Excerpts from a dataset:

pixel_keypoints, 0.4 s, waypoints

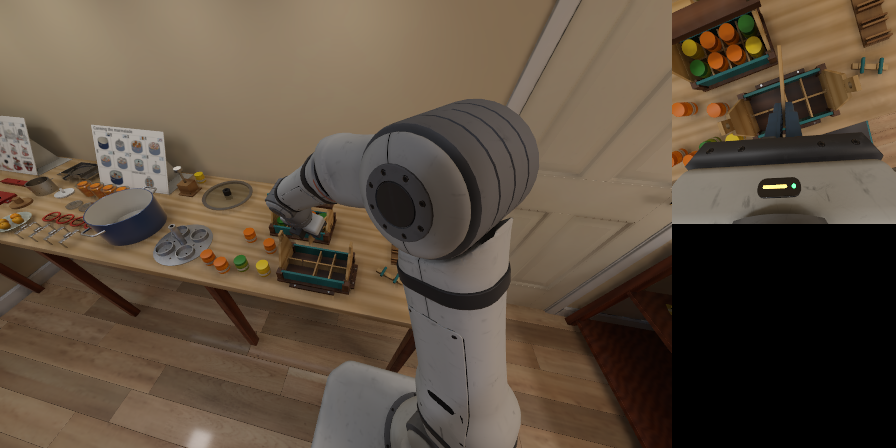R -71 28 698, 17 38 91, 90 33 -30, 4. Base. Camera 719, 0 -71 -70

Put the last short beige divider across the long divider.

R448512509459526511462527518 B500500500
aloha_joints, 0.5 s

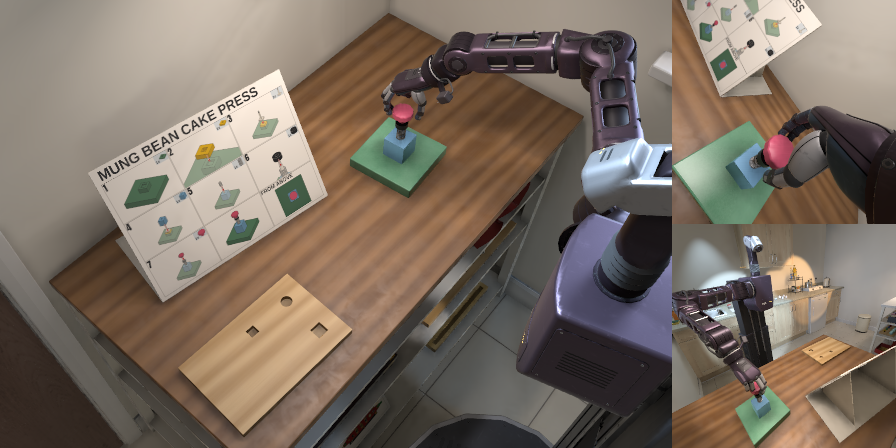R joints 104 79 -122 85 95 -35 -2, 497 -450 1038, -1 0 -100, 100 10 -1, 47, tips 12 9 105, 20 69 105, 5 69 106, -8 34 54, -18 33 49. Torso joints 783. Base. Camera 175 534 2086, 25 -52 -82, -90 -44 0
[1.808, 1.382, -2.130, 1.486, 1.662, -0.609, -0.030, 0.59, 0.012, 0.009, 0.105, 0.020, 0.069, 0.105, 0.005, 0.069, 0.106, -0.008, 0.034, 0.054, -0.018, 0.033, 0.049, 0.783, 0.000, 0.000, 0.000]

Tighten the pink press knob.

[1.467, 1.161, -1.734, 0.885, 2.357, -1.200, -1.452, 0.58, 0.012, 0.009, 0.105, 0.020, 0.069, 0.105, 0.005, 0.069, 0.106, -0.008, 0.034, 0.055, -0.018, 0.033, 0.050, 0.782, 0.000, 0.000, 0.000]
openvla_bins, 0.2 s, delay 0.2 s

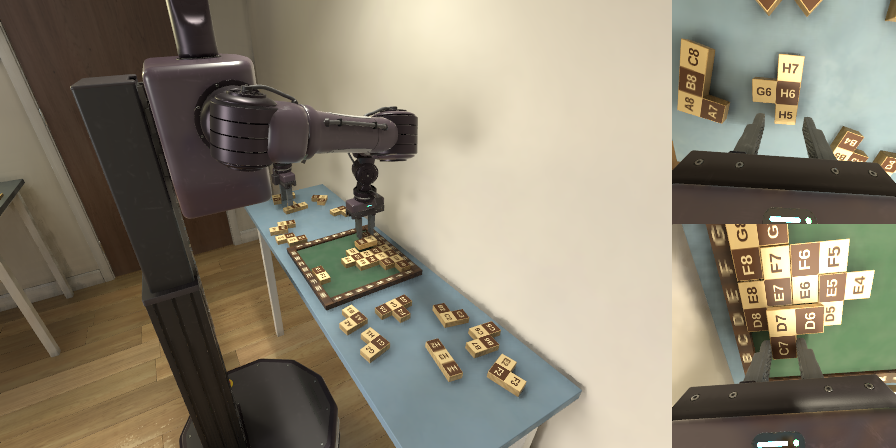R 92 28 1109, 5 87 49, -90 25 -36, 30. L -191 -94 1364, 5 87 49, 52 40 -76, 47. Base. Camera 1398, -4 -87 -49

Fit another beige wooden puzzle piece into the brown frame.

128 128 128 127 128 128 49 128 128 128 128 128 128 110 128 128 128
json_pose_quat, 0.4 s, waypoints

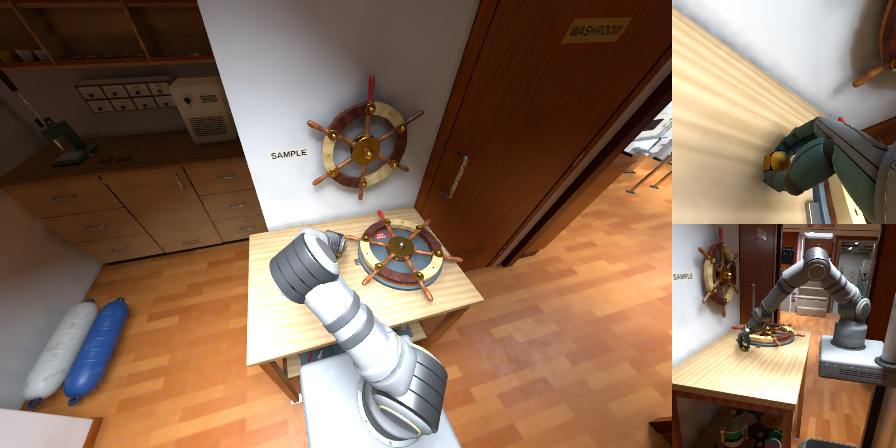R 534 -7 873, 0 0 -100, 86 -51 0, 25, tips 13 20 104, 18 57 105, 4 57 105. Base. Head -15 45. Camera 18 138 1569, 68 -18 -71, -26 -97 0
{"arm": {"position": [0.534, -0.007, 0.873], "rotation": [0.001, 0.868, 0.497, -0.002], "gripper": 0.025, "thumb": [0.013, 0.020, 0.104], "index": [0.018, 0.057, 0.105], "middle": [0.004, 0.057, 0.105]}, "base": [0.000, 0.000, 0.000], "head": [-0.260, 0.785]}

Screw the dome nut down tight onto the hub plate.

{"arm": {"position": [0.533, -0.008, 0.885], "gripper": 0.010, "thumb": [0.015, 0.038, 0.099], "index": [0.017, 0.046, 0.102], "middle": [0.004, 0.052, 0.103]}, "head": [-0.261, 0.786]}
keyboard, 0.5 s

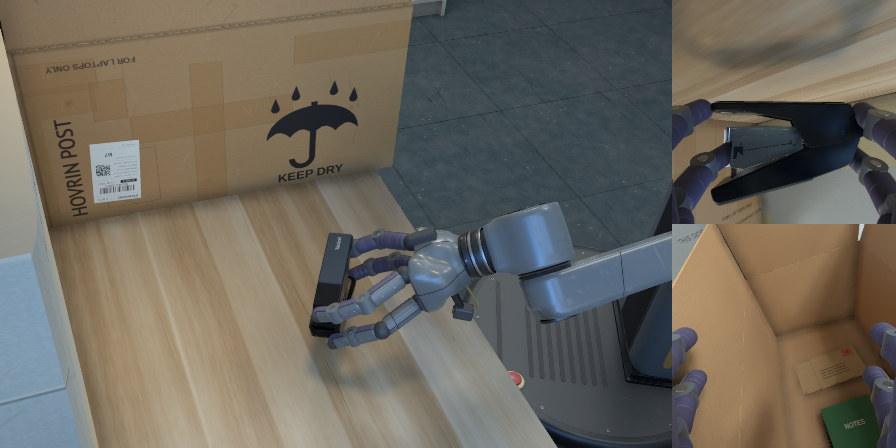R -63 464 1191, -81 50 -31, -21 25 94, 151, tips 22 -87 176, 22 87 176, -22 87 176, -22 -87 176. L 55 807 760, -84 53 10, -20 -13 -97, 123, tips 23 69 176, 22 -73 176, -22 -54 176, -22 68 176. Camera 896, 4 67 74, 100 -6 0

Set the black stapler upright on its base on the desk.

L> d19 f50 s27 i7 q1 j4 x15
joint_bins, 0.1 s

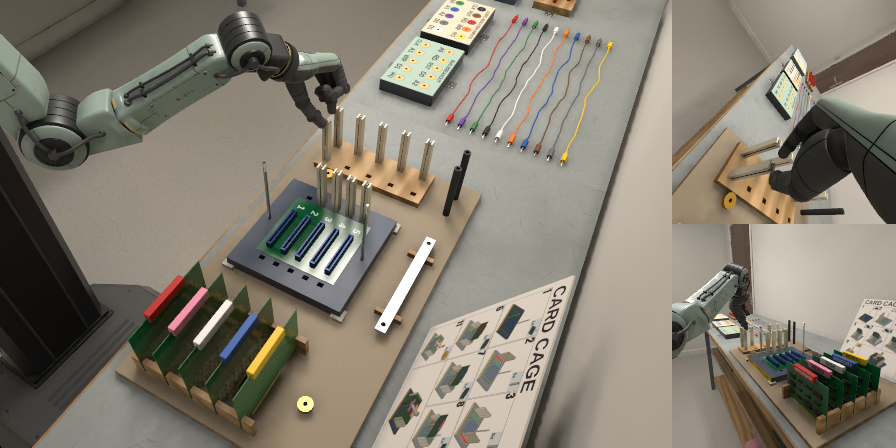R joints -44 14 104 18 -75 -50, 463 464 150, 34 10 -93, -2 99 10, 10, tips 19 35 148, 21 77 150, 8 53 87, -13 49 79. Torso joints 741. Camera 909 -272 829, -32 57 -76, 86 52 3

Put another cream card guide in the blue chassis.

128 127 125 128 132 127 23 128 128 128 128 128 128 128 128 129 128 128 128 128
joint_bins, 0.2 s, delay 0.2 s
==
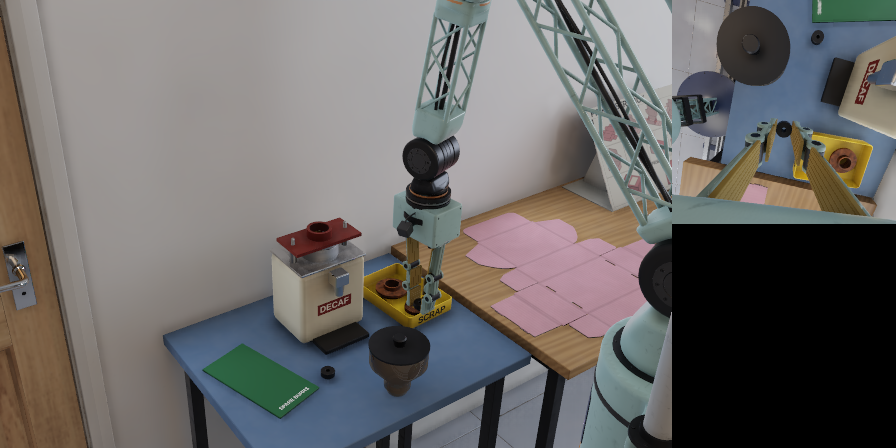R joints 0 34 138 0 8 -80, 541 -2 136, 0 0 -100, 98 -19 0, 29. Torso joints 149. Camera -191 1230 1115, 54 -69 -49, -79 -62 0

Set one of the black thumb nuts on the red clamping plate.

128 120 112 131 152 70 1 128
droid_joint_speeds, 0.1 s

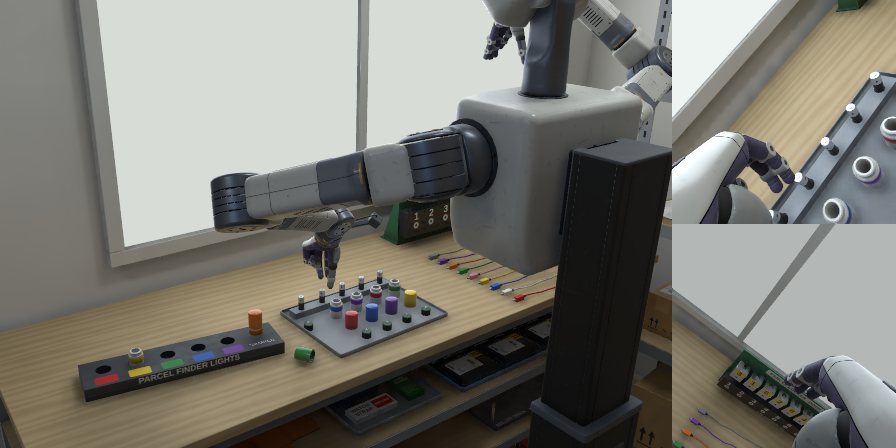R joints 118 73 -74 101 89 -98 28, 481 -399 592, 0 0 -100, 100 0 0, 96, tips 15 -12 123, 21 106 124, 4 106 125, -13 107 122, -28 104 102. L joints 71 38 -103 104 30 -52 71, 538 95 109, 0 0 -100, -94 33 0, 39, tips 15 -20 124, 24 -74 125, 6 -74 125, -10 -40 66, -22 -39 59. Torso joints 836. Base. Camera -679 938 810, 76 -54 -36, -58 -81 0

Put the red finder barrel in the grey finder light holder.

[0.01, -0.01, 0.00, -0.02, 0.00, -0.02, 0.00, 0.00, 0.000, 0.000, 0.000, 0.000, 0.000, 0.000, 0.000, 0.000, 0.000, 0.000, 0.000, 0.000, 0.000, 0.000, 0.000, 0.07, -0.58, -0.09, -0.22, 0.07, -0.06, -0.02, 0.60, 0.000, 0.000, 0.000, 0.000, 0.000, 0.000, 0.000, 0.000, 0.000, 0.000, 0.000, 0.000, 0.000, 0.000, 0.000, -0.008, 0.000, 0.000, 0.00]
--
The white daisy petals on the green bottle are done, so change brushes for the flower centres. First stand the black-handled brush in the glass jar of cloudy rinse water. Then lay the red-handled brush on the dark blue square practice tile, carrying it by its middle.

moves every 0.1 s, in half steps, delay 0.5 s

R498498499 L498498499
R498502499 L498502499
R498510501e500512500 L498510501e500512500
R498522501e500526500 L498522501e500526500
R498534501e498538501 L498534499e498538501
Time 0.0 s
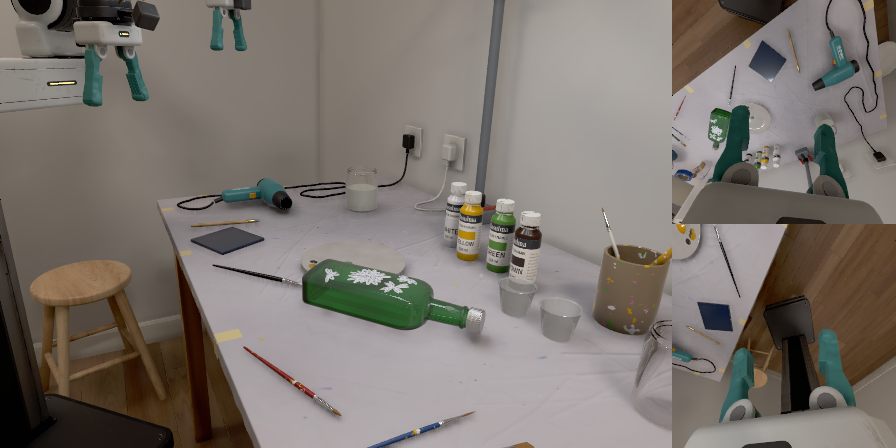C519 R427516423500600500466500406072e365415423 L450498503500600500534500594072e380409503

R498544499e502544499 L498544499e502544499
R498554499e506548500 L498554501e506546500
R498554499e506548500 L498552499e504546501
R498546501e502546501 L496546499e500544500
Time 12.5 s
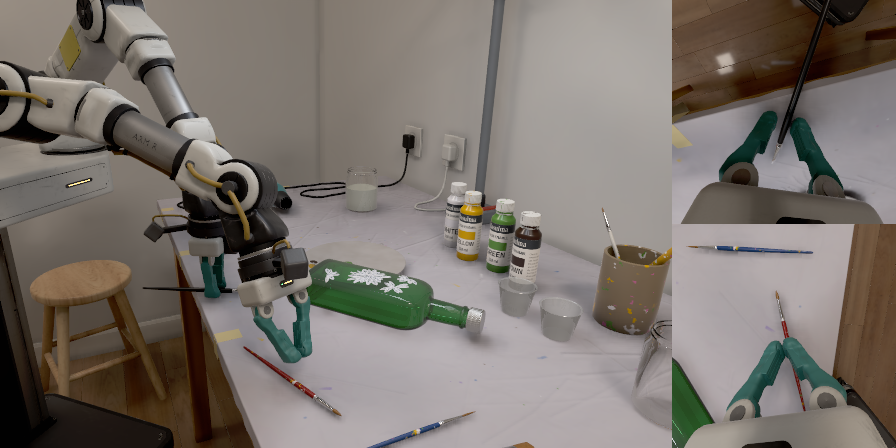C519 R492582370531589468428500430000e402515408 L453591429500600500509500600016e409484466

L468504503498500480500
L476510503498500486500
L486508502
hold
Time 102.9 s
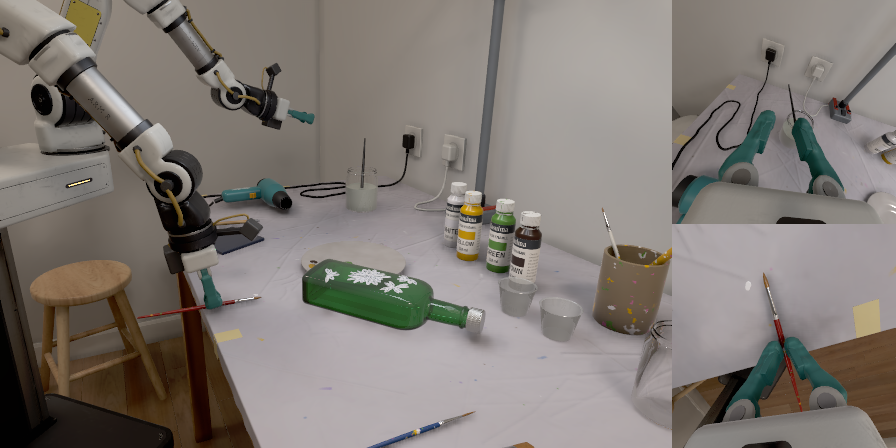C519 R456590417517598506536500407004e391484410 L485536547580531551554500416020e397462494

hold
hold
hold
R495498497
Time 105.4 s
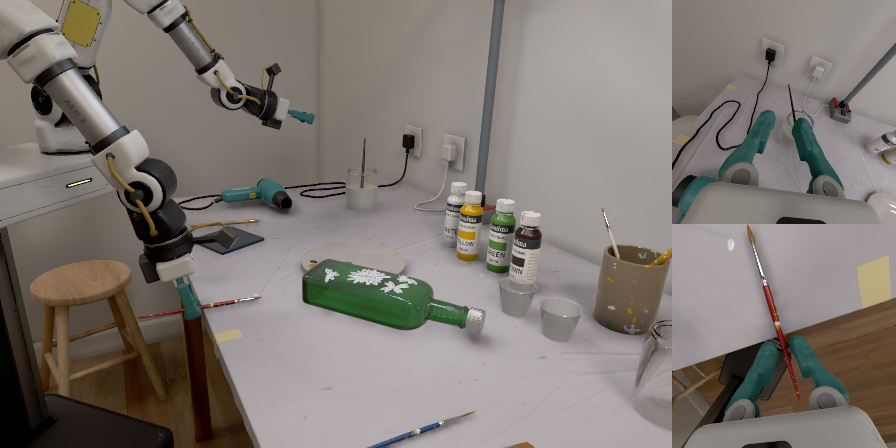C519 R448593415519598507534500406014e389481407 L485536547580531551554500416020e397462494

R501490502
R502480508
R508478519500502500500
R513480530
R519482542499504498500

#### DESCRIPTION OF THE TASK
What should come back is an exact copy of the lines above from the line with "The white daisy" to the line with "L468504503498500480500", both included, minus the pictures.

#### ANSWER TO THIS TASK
The white daisy petals on the green bottle are done, so change brushes for the flower centres. First stand the black-handled brush in the glass jar of cloudy rinse water. Then lay the red-handled brush on the dark blue square practice tile, carrying it by its middle.

moves every 0.1 s, in half steps, delay 0.5 s

R498498499 L498498499
R498502499 L498502499
R498510501e500512500 L498510501e500512500
R498522501e500526500 L498522501e500526500
R498534501e498538501 L498534499e498538501
Time 0.0 s
C519 R427516423500600500466500406072e365415423 L450498503500600500534500594072e380409503

R498544499e502544499 L498544499e502544499
R498554499e506548500 L498554501e506546500
R498554499e506548500 L498552499e504546501
R498546501e502546501 L496546499e500544500
Time 12.5 s
C519 R492582370531589468428500430000e402515408 L453591429500600500509500600016e409484466

L468504503498500480500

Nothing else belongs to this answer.